I know some basics and allthough PHP is not exactly C++ it has some similarities and I believe
that I do have some help with over 10 years of PHP development in my back..
Anyhow, in PHP there is a command for receiving mysql field names in an array, named;
"mysql_fetch_assoc" which can be found either on this link;
http://dev.mysql.com/doc/refman/5.1/...ql-fetch-assoc
or on the following;
http://se.php.net/mysql_fetch_assoc
This makes it so you can easily use $result['memberId'] to extract the information from the memberId field
from the row you're looking at.
What I understand, both from not seeing that available in the C version of the MySQL API and
from some previous programming in C, this isn't "possible" because there are only numeric index arrays in C..
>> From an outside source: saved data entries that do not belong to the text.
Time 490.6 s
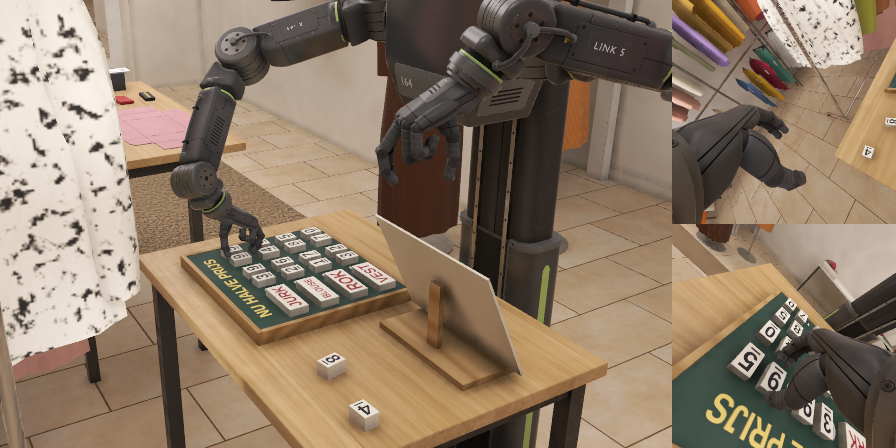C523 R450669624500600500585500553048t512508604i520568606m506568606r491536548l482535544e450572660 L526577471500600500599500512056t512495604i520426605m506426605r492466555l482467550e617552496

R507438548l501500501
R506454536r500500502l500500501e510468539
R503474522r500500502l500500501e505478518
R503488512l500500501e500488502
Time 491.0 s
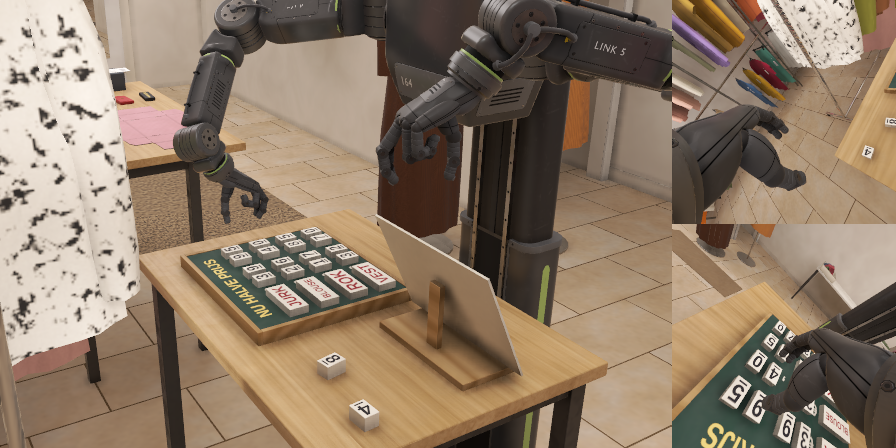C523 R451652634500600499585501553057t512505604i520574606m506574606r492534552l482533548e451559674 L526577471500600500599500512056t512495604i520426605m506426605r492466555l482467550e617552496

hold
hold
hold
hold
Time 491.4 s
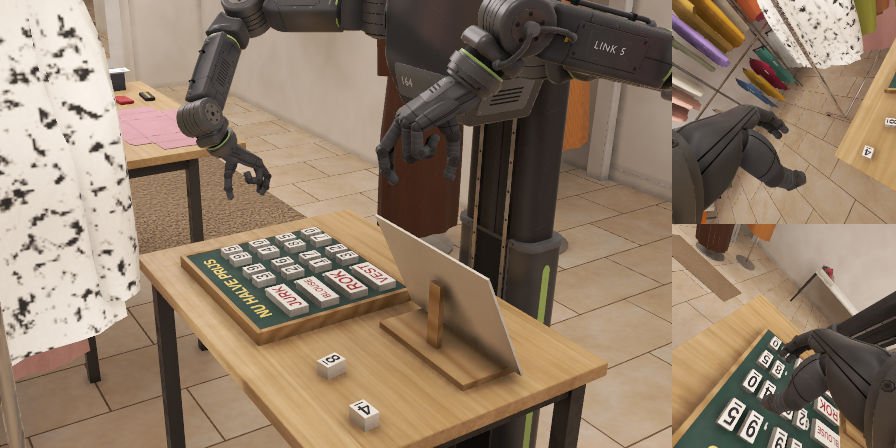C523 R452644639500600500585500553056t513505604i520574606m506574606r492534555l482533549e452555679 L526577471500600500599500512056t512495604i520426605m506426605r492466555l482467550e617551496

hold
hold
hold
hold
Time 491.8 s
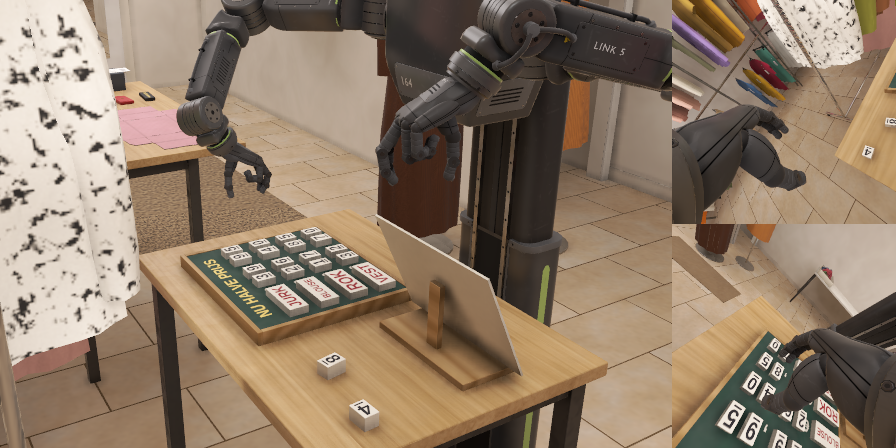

Is this correct? (not completely sure)
Anyway, is there a way to solve it or am I forced to use "result[0]" to get the fieldvalue
from the row I'm currently reading?
Also, I've briefly looked at MySQL++ and that is surely nothing for me as I intend to write my
own library, both for licensing issues and also to actually learn from the ground up.
I'm using Visual C++ on Windows7 64-bit, but I believe I'm running a 32-bit version of VC++ if
that makes any differences.. 
Hope to hear from you guys soon and thanks in advance for your help!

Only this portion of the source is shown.